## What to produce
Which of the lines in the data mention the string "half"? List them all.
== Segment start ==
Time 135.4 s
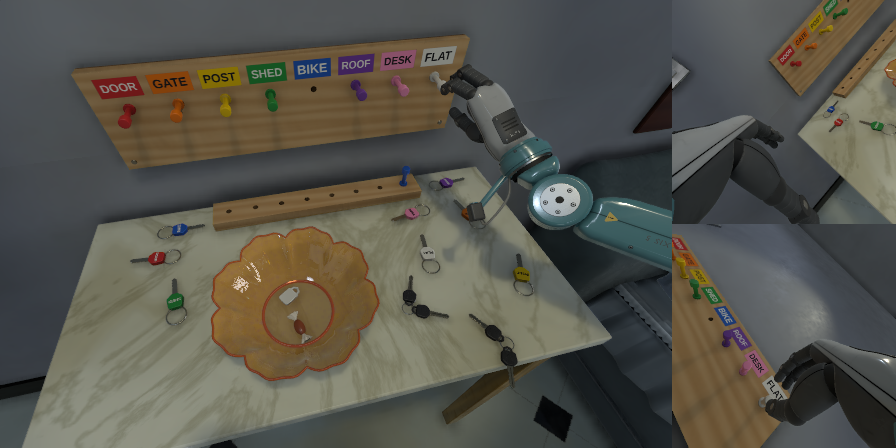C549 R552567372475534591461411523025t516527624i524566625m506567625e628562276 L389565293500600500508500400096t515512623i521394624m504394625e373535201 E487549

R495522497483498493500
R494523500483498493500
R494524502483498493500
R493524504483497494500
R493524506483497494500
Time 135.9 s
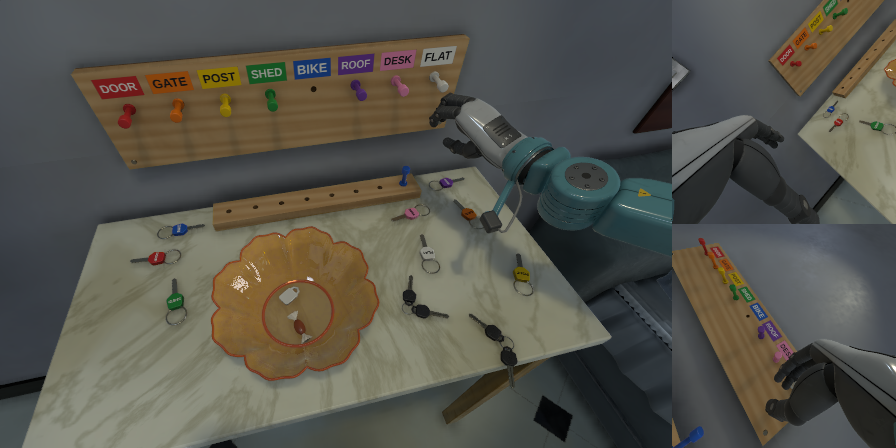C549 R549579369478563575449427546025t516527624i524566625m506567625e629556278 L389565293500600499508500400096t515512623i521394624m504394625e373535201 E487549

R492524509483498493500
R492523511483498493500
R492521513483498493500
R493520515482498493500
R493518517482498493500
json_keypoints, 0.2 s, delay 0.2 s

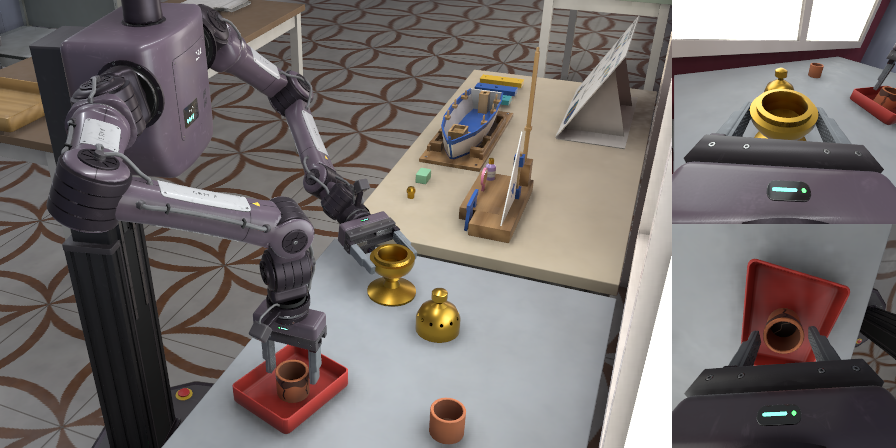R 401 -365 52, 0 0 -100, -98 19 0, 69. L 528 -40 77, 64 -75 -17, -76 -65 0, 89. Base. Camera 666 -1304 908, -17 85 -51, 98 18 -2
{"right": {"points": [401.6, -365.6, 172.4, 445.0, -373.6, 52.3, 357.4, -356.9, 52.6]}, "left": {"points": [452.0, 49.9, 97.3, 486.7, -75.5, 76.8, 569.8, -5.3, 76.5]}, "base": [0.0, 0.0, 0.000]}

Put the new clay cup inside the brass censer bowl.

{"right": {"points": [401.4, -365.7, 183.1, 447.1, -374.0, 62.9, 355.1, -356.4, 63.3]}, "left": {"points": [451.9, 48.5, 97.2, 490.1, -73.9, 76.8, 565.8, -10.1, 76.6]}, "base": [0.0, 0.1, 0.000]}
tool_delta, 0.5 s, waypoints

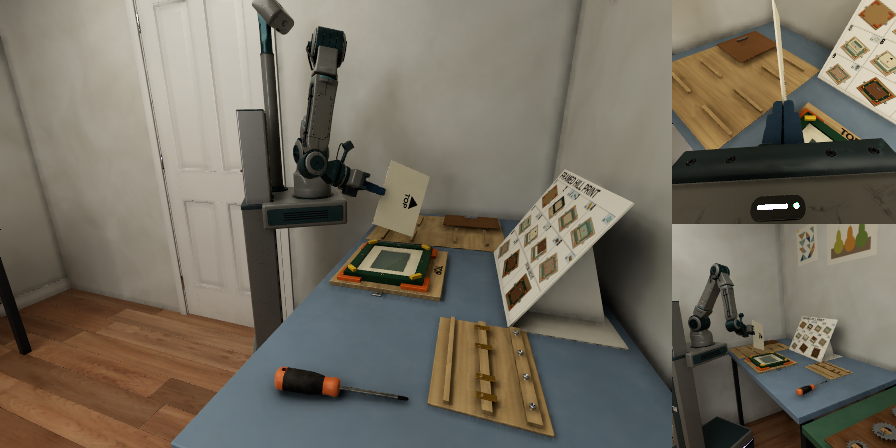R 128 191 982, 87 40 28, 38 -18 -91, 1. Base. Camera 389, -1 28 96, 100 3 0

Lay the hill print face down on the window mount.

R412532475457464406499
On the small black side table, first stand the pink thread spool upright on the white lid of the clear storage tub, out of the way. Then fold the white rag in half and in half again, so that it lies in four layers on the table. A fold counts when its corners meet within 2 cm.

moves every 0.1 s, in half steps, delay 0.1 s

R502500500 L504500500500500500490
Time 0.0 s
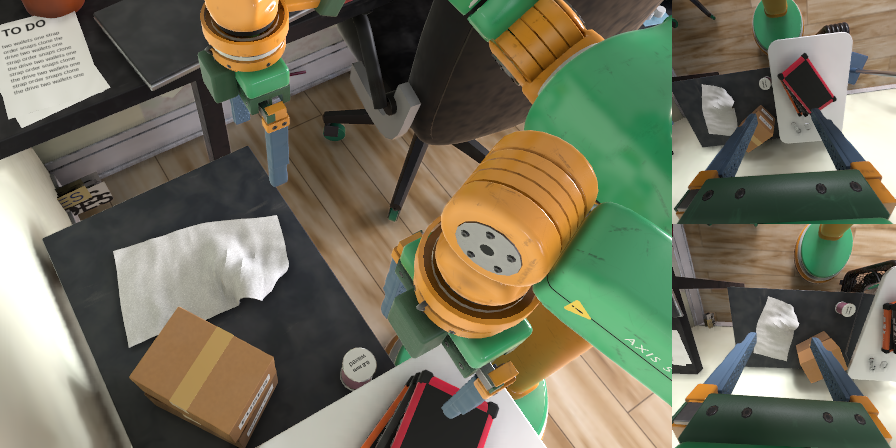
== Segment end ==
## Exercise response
On the small black side table, first stand the pink thread spool upright on the white lid of the clear storage tub, out of the way. Then fold the white rag in half and in half again, so that it lies in four layers on the table. A fold counts when its corners meet within 2 cm.
moves every 0.1 s, in half steps, delay 0.1 s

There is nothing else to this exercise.